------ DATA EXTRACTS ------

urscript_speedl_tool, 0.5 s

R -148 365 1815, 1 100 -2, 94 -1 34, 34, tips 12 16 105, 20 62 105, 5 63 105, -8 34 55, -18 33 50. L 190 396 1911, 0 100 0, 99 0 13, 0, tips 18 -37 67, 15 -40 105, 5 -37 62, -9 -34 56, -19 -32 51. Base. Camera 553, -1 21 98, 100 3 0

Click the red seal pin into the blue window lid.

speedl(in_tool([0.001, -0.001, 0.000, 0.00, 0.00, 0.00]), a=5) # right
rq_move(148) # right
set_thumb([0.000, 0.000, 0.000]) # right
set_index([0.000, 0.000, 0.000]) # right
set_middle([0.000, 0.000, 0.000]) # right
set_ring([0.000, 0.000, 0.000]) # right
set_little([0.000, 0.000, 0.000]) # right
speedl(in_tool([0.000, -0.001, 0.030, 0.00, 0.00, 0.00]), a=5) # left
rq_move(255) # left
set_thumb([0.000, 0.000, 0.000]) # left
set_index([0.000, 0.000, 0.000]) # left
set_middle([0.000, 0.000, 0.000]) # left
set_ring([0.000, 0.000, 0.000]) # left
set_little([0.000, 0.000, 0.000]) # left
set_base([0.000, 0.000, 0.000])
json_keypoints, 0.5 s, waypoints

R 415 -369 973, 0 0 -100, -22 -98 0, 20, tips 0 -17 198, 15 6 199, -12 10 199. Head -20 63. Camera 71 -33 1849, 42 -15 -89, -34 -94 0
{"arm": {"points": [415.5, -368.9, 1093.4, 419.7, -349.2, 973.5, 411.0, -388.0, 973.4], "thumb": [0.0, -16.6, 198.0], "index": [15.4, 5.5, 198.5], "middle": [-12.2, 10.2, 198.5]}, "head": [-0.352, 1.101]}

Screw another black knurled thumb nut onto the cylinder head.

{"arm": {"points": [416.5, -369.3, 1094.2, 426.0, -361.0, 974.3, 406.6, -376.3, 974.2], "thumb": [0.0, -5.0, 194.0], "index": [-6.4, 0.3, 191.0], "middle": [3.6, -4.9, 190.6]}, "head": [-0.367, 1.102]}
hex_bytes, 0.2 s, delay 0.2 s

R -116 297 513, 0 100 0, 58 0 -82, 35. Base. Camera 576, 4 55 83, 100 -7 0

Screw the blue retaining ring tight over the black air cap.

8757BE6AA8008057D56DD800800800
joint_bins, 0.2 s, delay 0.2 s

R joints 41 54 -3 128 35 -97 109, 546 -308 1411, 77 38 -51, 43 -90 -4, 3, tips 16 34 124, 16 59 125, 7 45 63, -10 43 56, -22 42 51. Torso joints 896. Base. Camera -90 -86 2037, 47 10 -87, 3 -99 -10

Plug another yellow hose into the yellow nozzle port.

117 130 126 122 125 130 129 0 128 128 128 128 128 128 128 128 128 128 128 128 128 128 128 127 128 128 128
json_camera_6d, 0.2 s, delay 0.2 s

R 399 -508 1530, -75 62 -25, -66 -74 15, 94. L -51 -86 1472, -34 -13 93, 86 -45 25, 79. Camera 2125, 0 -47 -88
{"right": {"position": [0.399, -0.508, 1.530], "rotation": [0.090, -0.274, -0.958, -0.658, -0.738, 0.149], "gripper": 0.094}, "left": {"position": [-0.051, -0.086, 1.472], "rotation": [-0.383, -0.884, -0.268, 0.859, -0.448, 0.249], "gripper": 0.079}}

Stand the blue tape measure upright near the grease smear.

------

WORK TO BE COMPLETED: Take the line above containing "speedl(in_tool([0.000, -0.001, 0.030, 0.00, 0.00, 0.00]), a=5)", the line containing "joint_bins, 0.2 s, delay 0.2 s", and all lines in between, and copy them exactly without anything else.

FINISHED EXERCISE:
speedl(in_tool([0.000, -0.001, 0.030, 0.00, 0.00, 0.00]), a=5) # left
rq_move(255) # left
set_thumb([0.000, 0.000, 0.000]) # left
set_index([0.000, 0.000, 0.000]) # left
set_middle([0.000, 0.000, 0.000]) # left
set_ring([0.000, 0.000, 0.000]) # left
set_little([0.000, 0.000, 0.000]) # left
set_base([0.000, 0.000, 0.000])
json_keypoints, 0.5 s, waypoints

R 415 -369 973, 0 0 -100, -22 -98 0, 20, tips 0 -17 198, 15 6 199, -12 10 199. Head -20 63. Camera 71 -33 1849, 42 -15 -89, -34 -94 0
{"arm": {"points": [415.5, -368.9, 1093.4, 419.7, -349.2, 973.5, 411.0, -388.0, 973.4], "thumb": [0.0, -16.6, 198.0], "index": [15.4, 5.5, 198.5], "middle": [-12.2, 10.2, 198.5]}, "head": [-0.352, 1.101]}

Screw another black knurled thumb nut onto the cylinder head.

{"arm": {"points": [416.5, -369.3, 1094.2, 426.0, -361.0, 974.3, 406.6, -376.3, 974.2], "thumb": [0.0, -5.0, 194.0], "index": [-6.4, 0.3, 191.0], "middle": [3.6, -4.9, 190.6]}, "head": [-0.367, 1.102]}
hex_bytes, 0.2 s, delay 0.2 s

R -116 297 513, 0 100 0, 58 0 -82, 35. Base. Camera 576, 4 55 83, 100 -7 0

Screw the blue retaining ring tight over the black air cap.

8757BE6AA8008057D56DD800800800
joint_bins, 0.2 s, delay 0.2 s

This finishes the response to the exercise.